Over the last 20-years, huge strides have been made in researching and treating traumatic brain injuries. Now, comes a new plan to build on that momentum with a single comprehensive strategy, known as the War Fighter Brain Health Initiative.
"[It's] this call for, 'Let's all get on the same page and synergize our efforts and coordinated tightly so we could accelerate findings and help war fighters in a quicker way,'" Lee told CBN News.
The first step in the five-part plan will be to identify the baseline brain health of all service members, which can then be monitored throughout their career.
"The military works all in protocols and standards, right? So if we have an every five year time period that you have to get your cognition checked, that's the standard, everybody gets it. It doesn't matter if you were deployed, if you were a cook, if you were support logistics staff, you're going to get your cognition looked at, so that takes away some of the stigma about, 'Why me? Why do I have to go? Does somebody think there's something wrong with me," and we find that there's better there's better compliance that way," Lee said.
Policies will also be developed to prevent, identify, and treat brain damage caused in training, as well as combat.
"Some of the technology that's part of this program, as well, like putting blast sensors on and looking at how much blast energy goes to the body. People, war fighters, are already making changes when they are out in the field conducting field activities, because they see the numbers and they say, 'Whoa, that's a little high. I need to stand back more,' or maybe you really need three people here and not four people here," Lee explained.

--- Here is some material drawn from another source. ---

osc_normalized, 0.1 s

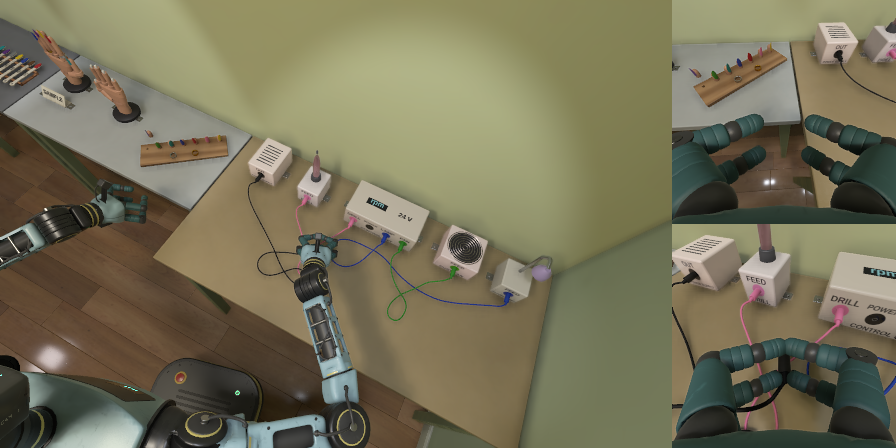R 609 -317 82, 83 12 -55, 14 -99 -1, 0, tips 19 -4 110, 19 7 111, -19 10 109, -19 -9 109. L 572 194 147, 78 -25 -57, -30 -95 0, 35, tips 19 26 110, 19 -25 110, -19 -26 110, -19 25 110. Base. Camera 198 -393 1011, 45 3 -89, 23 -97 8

Some of teh Pentagon's progress in this area comes from research into Chronic Traumatic Encephalopathy (CTE), the brain disease associated with many NFL players.

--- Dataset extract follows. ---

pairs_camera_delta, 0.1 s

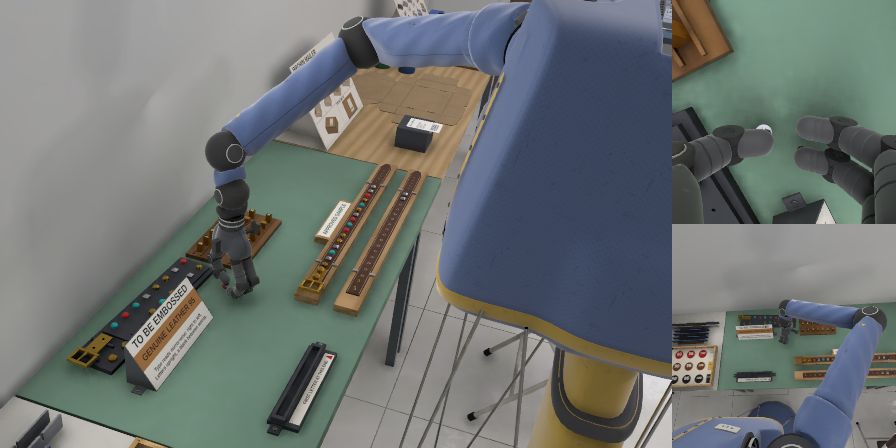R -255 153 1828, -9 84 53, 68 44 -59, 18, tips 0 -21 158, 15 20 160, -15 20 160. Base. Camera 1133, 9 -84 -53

"With these repetitive insults over time, the disease can be triggered, and then it can progress all the way to dementia and death at the end stage of the disease," said Dr. Lee Goldstein with the CTE Center at Boston University.
Veterans have also been diagnosed with this serious neurodegenerative disease, which currently can only be diagnosed post-mortem.
"This plan also puts all that under one roof so that as we get findings, we can try to do something much earlier than finding it when somebody has passed away and you look at their brain tissue," said Ms. Lee.
For years, veterans like Coker have been advocating for this kind of support from the top. And while he says it's long overdue, he believes these new policies could save lives.
"You can't control enemy incoming weapon systems, or whatever the case, but we sure can we sure can put in safety standards and things like that, to ensure that everybody's safe," said Coker.
The military has six to 48 months to implement the 53 action steps detailed in the War Fighter Brain Health Initiative, although completing some aspects of the plan will take much longer. For example, obtaining the brain assessment of all personnel, including new recruits, active duty, national guard, and reserve, could take about five years. A long undertaking, expected to be well worth the time and investment.